Strange as it is to say, if Buddha had lived at the time of Jesus, he might have been the disciple who took Jesus’s esoteric spiritual methodology and worked it out on the exoteric level.1  In any case, we can discern in the teachings of Buddha finer details of of a methodology for enlightenment than we can easily make out in the parables, analogies, and symbolism of Jesus’s  highly-veiled esotericism.  If the Quadrants of the Cross gives entrance into a practical mysticism that promises a return trip to one’s fundamental nature,  Buddha’s teachings survey that nature in great detail.  What’s offered, however, is more than a map.  Original nature flowers and grows up as its map is explored, since the map is a guide to self-exploration.  Buddhism calls original nature bodhicitta.  What the Buddha guides and nourishes is the flowering of bodhicitta.

The way of Jesus was like the fierce, fiery, and quickly accelerating first stage of a rocket designed to blast us into space.  Its G-force was extreme.  We crossed through many atmospheric layers almost more quickly than we could notice.  Almost all at once we were far, very far from where we began.  We obtained a new vantage point from which to see all of Earth and all of Mankind.  With Buddha, we fire the second-stage rocket that takes us fully into Earth’s orbit.  We move more slowly, deliberately, and methodically.  We settle into a somewhat rhythmic circumnavigation of ourselves and our world content to take our time and soak in all the small details.  Among those details we hope to observe closely is our very feeling of weightlessness.  In a sense, up here we are already walking on water and getting more and more used to the idea.  Let us see what we can see as we tiptoe across the waves and greet the sun beyond the next horizon.

 

Notes:

1. The very anachronicity of this may demonstrate for us that truth cannot be separated from truth even by 500 years in time. Jesus could just as well have been Buddha’s disciple. In fact, as we noted in an earlier essay, there is a Tibetan tradition that during the years of his life about which the Gospels are silent Jesus was taken to the Far East to study with master teachers of enlightenment. We are not the first to detect a close relationship between the teachings of Buddha and Jesus. (See, for example, Thich Nhat Hanh’s Living Buddha, Living Christ, and Paul Knitter’s Without the Buddha I Could Not Be a Christian.)

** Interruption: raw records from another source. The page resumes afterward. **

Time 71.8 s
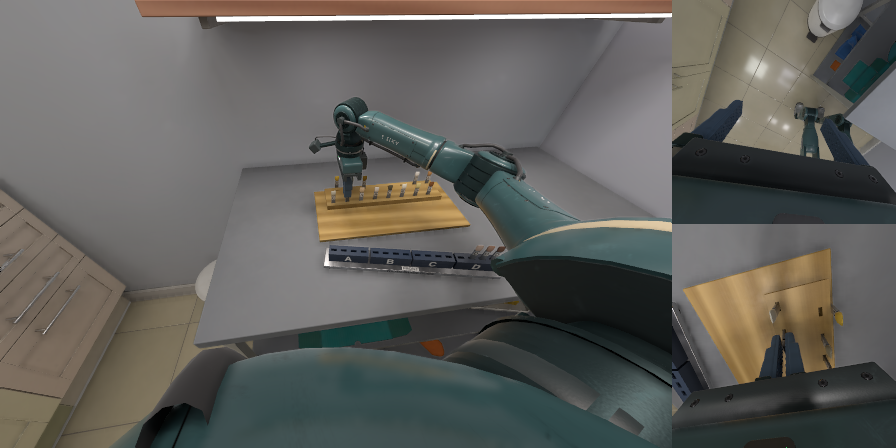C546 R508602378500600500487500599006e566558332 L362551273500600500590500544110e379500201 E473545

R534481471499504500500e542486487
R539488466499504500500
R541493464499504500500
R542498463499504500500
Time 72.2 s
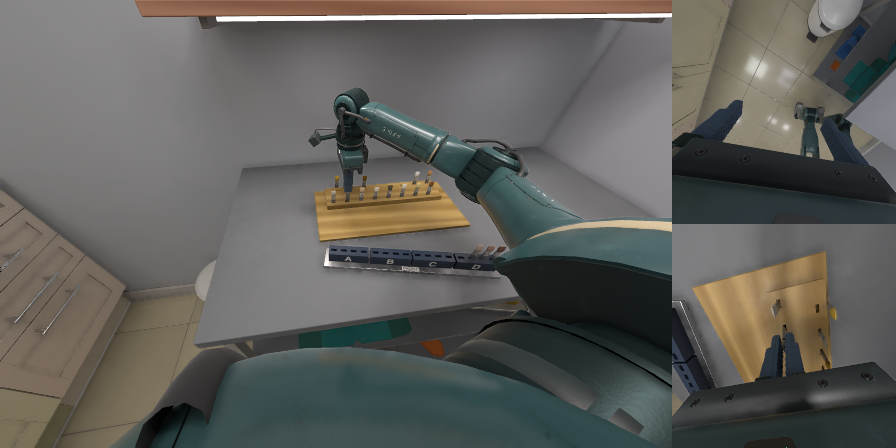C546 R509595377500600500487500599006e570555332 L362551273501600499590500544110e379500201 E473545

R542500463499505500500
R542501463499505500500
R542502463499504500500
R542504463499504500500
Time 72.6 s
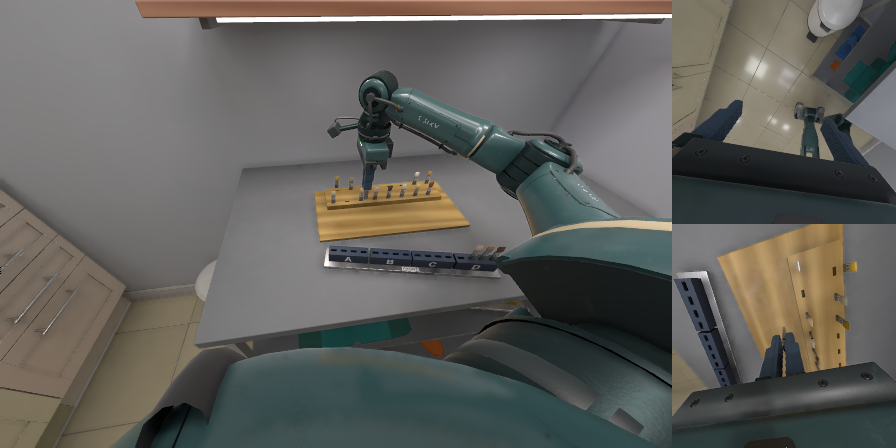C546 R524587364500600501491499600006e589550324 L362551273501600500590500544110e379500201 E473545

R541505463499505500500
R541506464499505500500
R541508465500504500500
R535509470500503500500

Coming first to Jesus, we find still deeper access to true knowing through the guidance of Buddha. Some may perhaps come to Jesus through Buddha. Still others may go from Jesus to Buddha and “pass back” to Christianity with deeper insights. (This is just the path that Paul Knitter takes in his book.) Each person must be allowed their own path and their own intersection with the truth. Whether this follows Buddhist, Christian, Taoist, Muslim, Jewish, or Confucianist lines matters less in this regard than the recognition of a reference point common to all these paths. Once recognized, this reference point allows us to approach truth along any number of trajectories. Certainly, not all paths lead to Rome and not all launches achieve orbit. But if we are finding complementarity between teachers and paths as seemingly distant and diverse as Jesus and Buddha, then we should expect also to be able find at least latitude and tolerance between any of the great upward arcs toward truth.